His 'verbal typos' are now the stuff of popular Tamil memes. "There is no other way to parse this. He speeches are a disaster. He exhibits neither a command of language nor of the subject. It is just mechanical droning," says a senior media person who still remembers how Karunanidhi used to rabble-rouse and set the agenda for elections with rare cunning.

"In days of yore, people used to come just to hear Karunanidhi speak. Today there is no leader in the DMK who commands such a draw," says Kathiravan, a DMK worker.

Elsewhere, Anbumani Ramadoss, who tried manfully with an ambitiously-mounted campaign in the State Assembly polls of 2016, is a pale shadow of himself this time around. There is no pep or zing in his campaigns. 

The BJP's state leader Tamilisai is a good speaker with a natural command over Tamil. But her speeches don't carry emotional heft. 

Thol Thirumavalavan of Viduthalai Siruthaigal is a spirited speaker, and he knows to drive home his point through a mixture of both pith and patois. But being a smaller party in a larger alliance group, his appeal is confined to specific areas.

The Congress has no major campaigners. Former minister P Chidambaram is indeed a good orator. His unhurried style has a good feel to it, but the man generally comes across as being snobbish which precludes the masses from warming up to him. At any rate, Chidambaram is no longer interested in campaigning, except addressing meetings in his son's constituency.

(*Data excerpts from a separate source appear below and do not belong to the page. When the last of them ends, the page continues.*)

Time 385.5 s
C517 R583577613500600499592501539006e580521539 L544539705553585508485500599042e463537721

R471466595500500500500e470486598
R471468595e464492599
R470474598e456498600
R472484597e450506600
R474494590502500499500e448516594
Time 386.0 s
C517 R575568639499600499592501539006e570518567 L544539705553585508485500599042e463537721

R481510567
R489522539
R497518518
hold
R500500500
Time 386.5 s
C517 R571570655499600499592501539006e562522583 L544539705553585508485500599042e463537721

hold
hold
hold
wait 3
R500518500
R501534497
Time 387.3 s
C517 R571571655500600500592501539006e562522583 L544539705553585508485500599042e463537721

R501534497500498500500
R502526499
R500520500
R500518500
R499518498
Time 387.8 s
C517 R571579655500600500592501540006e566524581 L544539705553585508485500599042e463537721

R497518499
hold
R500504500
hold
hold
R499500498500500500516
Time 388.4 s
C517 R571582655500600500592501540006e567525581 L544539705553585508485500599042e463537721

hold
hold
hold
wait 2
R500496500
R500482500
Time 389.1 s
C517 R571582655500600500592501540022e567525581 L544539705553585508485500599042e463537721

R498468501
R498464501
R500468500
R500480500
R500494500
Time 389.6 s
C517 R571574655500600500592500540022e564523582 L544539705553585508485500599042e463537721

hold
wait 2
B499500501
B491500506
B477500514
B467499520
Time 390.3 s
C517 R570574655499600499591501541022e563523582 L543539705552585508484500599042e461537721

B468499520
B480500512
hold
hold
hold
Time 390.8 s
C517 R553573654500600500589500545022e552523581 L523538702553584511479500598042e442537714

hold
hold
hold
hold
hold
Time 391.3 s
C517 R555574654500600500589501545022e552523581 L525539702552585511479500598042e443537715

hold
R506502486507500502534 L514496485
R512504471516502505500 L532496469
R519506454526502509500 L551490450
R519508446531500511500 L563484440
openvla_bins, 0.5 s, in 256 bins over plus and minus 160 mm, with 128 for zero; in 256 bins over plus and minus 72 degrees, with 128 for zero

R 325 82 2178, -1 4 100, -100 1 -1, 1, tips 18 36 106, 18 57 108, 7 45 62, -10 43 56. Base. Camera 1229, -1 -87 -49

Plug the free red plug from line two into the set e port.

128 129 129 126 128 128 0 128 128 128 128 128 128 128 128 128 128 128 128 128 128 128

But what of Makkal Neethi Maiam's Kamal Haasan? Well, he has been the most impressive and involved leader in the campaigns in the state. Though his language can be a little convoluted as he has a penchant for recondite similes and metaphors, Kamal is full of passion and has brought to his meetings raw energy. It radiates in his speeches and approach. But that may still not be good enough to win his party anything in the polls.